Good questions

I teach research. It is all about asking good questions, asking the right question. In the movie I Robot, Detective Spooner is trying to solve a complex mystery. The holographic program he is interacting with keeps saying it is not programmed to answer his questions. In one last attempt, he asks the holograph a question and its response is what I work on from my students every class, “now you have asked the right question” and the mystery is solved.

I wish I could tell you and my students that this is how it works in the research world, but often we just end up with more questions. Oh, wait, isn’t that just like life? I think spiritual life is about asking the right questions and not at all about any of the answers. Like prayer. We have this notion that prayer is about asking God for or about things. It is not about the answers we think God is giving us but about the questions we are asking of God.

Let’s face it, there are only four answers God can give: yes, no, maybe, and not now. Oh wait, those are the same four I had to offer to my daughter as she was growing up.

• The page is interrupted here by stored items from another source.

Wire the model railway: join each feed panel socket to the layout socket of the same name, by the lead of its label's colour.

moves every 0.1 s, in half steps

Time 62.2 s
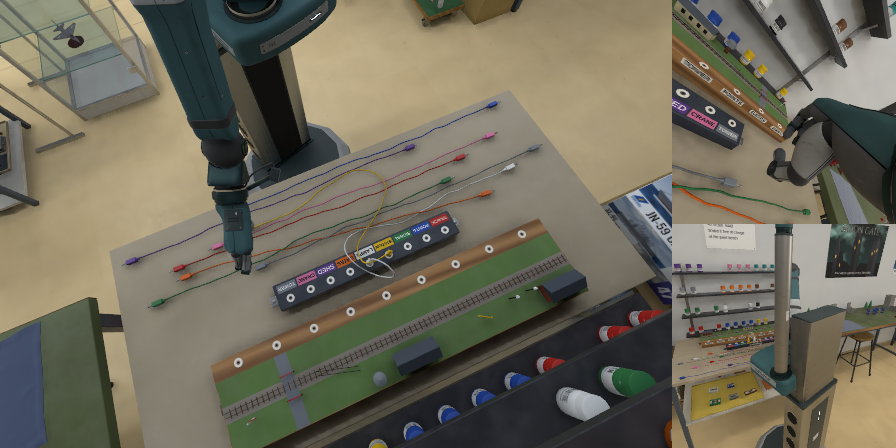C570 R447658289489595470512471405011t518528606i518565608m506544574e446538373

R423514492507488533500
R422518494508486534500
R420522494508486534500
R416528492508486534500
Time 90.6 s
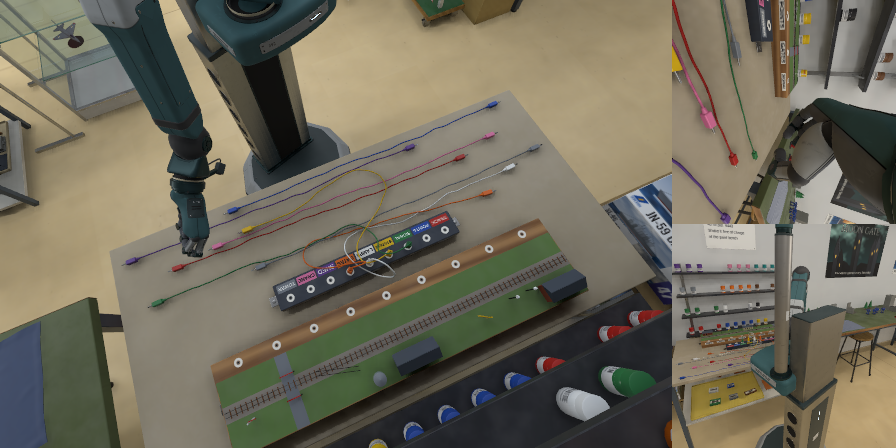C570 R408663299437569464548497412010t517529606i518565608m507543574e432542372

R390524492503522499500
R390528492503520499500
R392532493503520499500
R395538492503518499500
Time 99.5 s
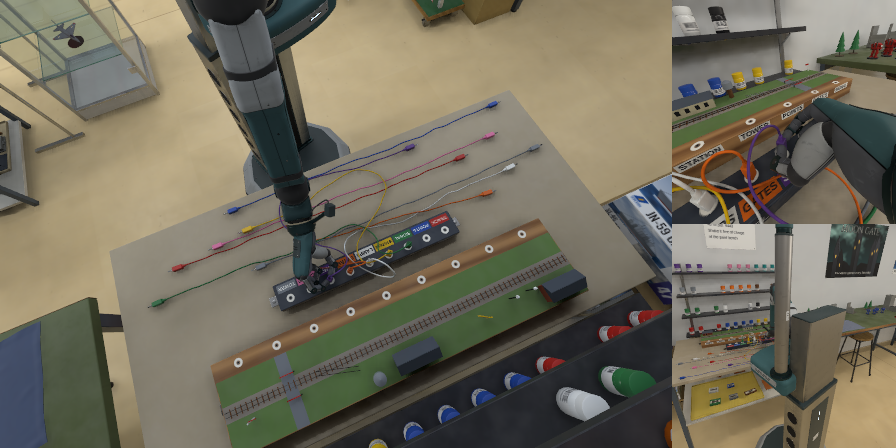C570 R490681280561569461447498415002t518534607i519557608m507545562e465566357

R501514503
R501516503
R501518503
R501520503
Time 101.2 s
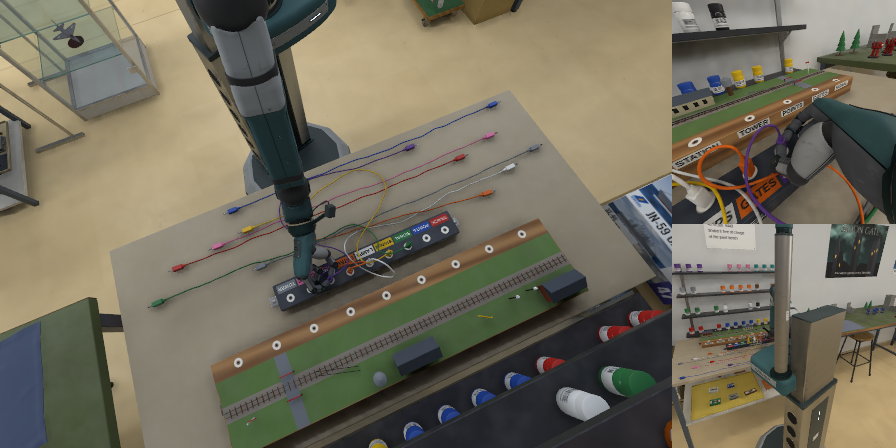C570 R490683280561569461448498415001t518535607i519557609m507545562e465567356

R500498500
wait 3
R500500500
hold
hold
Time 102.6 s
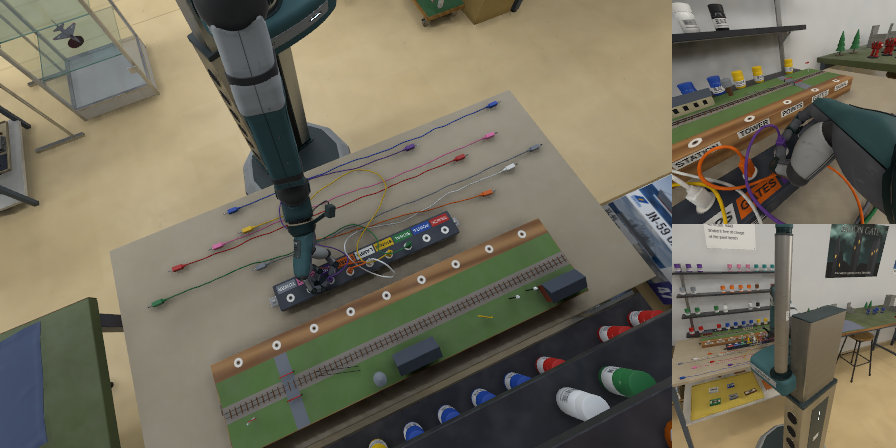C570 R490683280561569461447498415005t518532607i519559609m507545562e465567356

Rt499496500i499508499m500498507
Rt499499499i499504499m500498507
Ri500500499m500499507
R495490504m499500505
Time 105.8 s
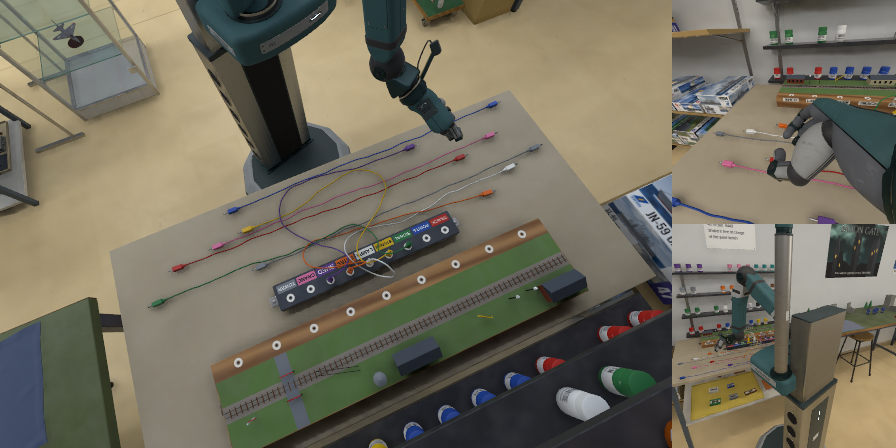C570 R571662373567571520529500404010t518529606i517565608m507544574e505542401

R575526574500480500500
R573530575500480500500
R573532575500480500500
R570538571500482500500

Sadly, we are all about the answer with God, rarely about the question, which is the very act of having a conversation with the Eternal Creator of the Universe.

Now that should cause you and I to pause: The Creator of All wants to hear from us? We matter that much? Then maybe the answer has already been given and we need to learn to focus on the questions. When asked about where he lived, Jesus simply said come and see. No answer, just an offer. When we ask God, we are not given an answer but asked to come and see. That is an offer to view the question from God’s perspective instead of our own. Only then do we know how to ask the right questions.

The honest truth is that when we get to the point where we see from God’s perspective, the answer no longer matters. Instead, we learn to “come and see”. We learn that an answer is no longer needed. We learn to ask better questions of God, then we learn that we already knew the answer. My mother died almost 15 years ago. It was difficult and my first question, quite naturally, was why? I learned that this question is not a good one. Oh, not because of the lack of any good answer but because it is not the right question. When we ask that our of our pain, hurt, anger, and deep sense of loss, we are really asking a very selfish (and very normal) question: “why is this happening to me?”

The right question is not why but “what now”? That is a question that we should ask every time we chat with the Eternal. Not why, but what now Eternal One? That becomes an offer to be part of the answer. With this one question, we become partners in life with the Eternal. Now that’s the right question!